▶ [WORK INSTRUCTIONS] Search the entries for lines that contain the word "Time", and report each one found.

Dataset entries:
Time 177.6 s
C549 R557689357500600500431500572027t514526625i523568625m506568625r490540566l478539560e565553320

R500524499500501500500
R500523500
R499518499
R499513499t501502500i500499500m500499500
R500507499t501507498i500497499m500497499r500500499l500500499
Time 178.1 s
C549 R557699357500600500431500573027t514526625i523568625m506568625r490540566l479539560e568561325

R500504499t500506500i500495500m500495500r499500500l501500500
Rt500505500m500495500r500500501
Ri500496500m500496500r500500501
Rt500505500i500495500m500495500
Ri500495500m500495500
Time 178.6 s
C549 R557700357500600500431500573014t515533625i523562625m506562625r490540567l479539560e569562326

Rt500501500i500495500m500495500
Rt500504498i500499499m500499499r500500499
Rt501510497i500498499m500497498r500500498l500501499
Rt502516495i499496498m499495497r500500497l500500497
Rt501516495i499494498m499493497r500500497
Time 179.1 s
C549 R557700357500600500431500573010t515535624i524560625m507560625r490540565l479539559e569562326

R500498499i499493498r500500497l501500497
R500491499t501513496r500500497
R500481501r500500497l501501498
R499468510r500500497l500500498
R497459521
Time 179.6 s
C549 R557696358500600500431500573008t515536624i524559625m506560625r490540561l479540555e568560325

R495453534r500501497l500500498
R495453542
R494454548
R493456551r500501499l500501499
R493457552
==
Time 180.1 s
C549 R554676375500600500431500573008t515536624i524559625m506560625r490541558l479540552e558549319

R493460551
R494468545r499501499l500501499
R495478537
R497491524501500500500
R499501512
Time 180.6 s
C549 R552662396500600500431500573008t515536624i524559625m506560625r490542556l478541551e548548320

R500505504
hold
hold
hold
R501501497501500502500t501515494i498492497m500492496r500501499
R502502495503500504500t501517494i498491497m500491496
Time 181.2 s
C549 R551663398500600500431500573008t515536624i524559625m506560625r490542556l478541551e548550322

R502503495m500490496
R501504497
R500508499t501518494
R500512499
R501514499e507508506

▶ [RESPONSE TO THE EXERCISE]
Time 177.6 s
Time 178.1 s
Time 178.6 s
Time 179.1 s
Time 179.6 s
Time 180.1 s
Time 180.6 s
Time 181.2 s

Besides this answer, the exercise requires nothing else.